Hydrogeochemical and sediment parameters improve predication accuracy of arsenic-prone groundwater in random forest machine-learning models

Sci Total Environ. 2023 Nov 1:897:165511. doi: 10.1016/j.scitotenv.2023.165511. Epub 2023 Jul 12.

Abstract

The relative importance of groundwater geochemicals and sediment characteristics in predicting groundwater arsenic distributions was rarely documented. To figure this out, we established a random forest machine-learning model to predict groundwater arsenic distributions in the Hetao Basin, China, by using 22 variables of climate, topographic features, soil properties, sediment characteristics, groundwater geochemicals, and hydraulic gradients of 492 groundwater samples. The established model precisely captured the patchy distributions of groundwater arsenic concentrations in the basin with an AUC value of 0.84. Results suggest that Fe(II) was the most prominent variable in predicting groundwater arsenic concentrations, which supported that the enrichment of arsenic in groundwater was caused by the reductive dissolution of Fe(III) oxides.
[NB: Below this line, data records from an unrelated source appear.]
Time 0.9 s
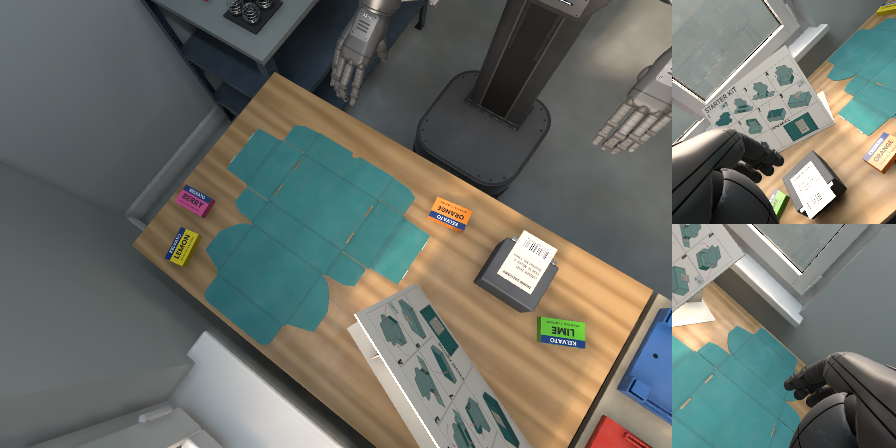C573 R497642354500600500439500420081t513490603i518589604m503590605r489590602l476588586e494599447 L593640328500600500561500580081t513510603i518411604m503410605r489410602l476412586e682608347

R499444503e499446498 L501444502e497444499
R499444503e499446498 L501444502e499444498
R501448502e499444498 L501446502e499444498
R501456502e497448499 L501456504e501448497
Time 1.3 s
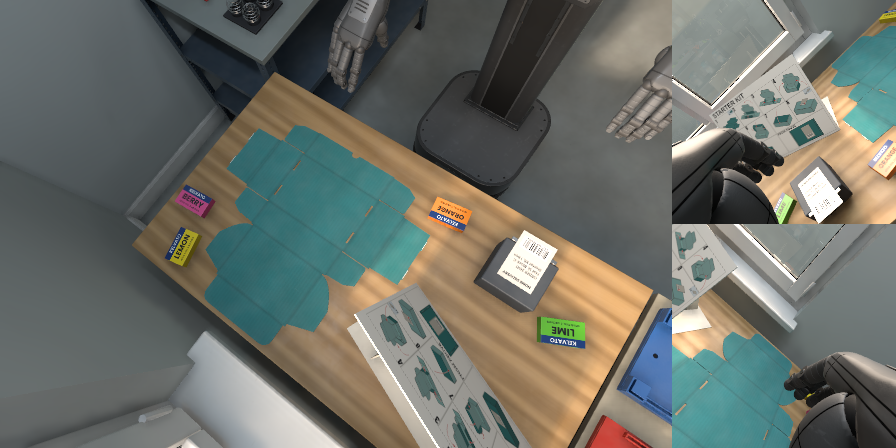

The high relative importance of SO42- indicated that sulfate reduction was also conducive to groundwater arsenic enrichment in inland basins. Nevertheless, parameters of climate variables, sediment characteristics, and soil properties showed secondly important roles in predicting groundwater arsenic concentrations. The other two models, which excluded parameters of groundwater geochemicals and/or sediment characteristics, showed much worse predictions than the model considering all variables. This highlights the importance of variables of groundwater geochemicals and sediment characteristics in improving the precision and accuracy of predicting results. Future studies should probe a method constructing the random forest predicting model with high precision based on the limited number of groundwater samples and sediment samples.

Keywords: Arsenic; Groundwater; Hetao Basin; Prediction; Random forest model.